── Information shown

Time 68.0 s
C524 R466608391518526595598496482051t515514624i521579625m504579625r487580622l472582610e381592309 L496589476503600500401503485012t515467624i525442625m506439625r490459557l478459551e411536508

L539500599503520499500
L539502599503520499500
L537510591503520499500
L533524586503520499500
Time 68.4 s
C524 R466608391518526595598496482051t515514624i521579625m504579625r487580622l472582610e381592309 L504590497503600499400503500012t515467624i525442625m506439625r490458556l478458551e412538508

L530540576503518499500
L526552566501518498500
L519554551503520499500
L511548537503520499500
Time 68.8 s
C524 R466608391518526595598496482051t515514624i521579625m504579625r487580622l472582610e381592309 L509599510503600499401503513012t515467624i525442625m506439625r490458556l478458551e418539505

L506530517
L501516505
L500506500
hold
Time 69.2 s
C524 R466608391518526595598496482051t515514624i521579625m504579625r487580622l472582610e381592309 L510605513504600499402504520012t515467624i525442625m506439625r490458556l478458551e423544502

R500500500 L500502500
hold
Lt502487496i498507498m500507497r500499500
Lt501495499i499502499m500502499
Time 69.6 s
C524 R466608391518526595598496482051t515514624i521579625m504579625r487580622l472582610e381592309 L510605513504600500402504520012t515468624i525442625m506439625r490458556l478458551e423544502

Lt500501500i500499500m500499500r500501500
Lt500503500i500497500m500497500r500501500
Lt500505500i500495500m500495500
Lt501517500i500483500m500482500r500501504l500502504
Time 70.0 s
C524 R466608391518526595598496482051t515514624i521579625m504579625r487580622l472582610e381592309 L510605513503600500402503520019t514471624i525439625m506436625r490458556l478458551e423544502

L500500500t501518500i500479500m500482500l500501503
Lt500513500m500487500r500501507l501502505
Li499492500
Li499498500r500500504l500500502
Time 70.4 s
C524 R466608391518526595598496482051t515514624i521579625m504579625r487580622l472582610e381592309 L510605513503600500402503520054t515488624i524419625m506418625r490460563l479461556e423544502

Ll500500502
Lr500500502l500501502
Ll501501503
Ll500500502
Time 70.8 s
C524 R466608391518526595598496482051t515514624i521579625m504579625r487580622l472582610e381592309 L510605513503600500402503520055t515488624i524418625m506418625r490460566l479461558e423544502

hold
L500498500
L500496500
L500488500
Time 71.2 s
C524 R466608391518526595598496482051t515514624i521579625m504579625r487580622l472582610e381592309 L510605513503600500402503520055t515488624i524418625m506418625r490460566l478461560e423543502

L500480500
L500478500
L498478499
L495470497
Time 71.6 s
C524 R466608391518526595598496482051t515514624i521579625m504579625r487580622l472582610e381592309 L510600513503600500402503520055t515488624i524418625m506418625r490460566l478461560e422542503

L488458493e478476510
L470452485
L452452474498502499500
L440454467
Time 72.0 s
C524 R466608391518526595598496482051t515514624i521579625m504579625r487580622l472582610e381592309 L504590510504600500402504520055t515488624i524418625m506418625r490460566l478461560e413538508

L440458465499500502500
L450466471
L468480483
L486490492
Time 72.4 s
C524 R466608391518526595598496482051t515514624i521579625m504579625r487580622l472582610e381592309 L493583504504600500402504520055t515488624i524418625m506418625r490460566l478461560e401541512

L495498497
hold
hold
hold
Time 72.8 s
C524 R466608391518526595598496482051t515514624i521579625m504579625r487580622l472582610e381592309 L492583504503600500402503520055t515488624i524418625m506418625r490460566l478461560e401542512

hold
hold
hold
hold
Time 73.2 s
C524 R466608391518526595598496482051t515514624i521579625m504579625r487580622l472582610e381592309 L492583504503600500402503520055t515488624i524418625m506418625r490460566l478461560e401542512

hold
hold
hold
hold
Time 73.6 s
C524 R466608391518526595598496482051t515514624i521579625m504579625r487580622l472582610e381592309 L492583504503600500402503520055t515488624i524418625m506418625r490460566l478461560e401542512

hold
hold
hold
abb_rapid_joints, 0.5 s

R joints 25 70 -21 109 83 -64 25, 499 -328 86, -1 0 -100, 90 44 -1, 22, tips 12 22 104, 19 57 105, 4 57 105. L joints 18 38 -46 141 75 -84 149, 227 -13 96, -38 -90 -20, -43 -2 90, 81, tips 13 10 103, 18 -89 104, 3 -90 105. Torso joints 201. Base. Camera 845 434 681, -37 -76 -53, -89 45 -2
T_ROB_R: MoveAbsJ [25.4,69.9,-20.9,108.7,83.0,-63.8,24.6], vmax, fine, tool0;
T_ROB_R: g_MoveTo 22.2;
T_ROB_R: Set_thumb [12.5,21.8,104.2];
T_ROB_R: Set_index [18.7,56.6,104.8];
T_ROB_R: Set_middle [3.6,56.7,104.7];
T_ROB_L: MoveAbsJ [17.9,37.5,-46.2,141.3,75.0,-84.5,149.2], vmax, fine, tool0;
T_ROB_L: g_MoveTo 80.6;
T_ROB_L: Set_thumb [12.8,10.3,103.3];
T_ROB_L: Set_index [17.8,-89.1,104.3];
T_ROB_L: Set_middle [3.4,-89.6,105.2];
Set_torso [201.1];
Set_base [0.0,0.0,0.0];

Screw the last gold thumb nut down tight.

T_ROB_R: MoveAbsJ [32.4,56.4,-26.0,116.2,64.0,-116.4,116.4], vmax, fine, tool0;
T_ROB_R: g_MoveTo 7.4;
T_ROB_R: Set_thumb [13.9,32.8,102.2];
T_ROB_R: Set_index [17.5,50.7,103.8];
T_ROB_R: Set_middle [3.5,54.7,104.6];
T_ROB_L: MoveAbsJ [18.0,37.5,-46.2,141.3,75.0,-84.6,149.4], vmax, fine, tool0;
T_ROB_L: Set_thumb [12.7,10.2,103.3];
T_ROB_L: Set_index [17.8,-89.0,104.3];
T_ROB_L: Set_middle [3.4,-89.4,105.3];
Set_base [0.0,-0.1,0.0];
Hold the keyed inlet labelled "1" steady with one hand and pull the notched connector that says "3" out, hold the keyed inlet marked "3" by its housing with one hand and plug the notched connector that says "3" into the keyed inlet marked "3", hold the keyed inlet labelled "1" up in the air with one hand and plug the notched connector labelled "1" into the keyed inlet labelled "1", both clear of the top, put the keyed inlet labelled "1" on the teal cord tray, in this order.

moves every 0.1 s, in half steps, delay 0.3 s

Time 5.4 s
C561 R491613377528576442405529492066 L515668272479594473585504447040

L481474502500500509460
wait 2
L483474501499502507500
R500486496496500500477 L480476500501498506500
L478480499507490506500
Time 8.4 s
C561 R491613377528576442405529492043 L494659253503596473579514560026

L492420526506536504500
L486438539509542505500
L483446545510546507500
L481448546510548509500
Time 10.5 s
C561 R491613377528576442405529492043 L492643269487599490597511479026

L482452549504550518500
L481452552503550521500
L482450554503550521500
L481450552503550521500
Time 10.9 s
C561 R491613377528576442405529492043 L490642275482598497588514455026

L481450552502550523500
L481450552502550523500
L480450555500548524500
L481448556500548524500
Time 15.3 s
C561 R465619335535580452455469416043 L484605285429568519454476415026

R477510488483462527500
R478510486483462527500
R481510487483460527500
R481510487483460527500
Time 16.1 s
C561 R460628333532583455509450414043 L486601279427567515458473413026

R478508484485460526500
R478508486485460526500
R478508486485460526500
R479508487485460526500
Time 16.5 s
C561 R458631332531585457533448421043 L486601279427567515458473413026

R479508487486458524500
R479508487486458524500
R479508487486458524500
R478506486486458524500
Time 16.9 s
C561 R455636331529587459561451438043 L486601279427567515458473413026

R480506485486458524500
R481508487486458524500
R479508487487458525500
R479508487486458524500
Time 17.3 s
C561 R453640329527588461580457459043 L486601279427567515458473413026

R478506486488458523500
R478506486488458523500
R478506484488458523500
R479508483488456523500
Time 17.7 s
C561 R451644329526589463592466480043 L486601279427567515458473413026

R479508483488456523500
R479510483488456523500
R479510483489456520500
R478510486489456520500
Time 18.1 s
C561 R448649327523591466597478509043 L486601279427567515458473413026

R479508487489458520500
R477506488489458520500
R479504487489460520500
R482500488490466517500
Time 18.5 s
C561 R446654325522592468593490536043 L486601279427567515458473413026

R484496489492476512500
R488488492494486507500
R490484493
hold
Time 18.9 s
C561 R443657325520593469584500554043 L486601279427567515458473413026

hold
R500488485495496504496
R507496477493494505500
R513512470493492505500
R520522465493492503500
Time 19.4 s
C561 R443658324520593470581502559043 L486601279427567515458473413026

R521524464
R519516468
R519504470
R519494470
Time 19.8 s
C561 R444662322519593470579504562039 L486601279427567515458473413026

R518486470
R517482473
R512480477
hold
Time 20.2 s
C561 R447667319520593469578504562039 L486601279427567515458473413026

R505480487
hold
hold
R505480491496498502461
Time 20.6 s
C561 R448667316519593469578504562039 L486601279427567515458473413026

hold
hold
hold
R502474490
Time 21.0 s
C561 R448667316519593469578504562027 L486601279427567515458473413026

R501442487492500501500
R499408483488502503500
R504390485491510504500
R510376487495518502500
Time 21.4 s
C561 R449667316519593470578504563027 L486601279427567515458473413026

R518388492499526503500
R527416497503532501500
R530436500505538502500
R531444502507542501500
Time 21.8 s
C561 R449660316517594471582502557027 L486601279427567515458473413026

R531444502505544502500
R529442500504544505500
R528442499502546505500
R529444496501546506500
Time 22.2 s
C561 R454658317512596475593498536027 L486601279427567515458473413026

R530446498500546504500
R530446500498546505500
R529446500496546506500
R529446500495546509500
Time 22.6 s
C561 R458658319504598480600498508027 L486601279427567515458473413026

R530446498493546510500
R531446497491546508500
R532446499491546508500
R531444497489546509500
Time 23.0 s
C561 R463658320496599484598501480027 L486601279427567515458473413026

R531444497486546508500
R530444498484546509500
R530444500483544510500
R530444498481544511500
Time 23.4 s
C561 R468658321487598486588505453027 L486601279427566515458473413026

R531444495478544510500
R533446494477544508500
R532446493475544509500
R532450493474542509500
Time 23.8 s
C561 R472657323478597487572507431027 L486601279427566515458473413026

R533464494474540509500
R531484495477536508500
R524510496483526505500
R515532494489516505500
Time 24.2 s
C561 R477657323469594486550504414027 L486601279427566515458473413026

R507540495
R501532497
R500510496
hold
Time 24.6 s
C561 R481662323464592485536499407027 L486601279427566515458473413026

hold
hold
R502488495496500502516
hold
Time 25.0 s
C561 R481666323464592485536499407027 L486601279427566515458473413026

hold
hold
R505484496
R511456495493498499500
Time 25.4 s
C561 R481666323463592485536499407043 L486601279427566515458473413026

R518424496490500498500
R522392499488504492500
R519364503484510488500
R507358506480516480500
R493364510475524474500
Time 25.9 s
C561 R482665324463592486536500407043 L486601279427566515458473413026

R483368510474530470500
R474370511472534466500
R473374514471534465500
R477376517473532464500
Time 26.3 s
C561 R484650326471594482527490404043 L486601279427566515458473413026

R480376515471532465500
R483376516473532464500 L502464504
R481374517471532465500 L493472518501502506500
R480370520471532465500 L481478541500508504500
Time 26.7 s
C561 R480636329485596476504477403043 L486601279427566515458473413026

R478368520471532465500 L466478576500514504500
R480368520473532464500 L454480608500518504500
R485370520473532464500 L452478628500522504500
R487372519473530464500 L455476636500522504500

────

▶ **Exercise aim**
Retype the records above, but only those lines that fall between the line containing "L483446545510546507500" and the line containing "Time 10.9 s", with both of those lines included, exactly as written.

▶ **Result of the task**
L483446545510546507500
L481448546510548509500
Time 10.5 s
C561 R491613377528576442405529492043 L492643269487599490597511479026

L482452549504550518500
L481452552503550521500
L482450554503550521500
L481450552503550521500
Time 10.9 s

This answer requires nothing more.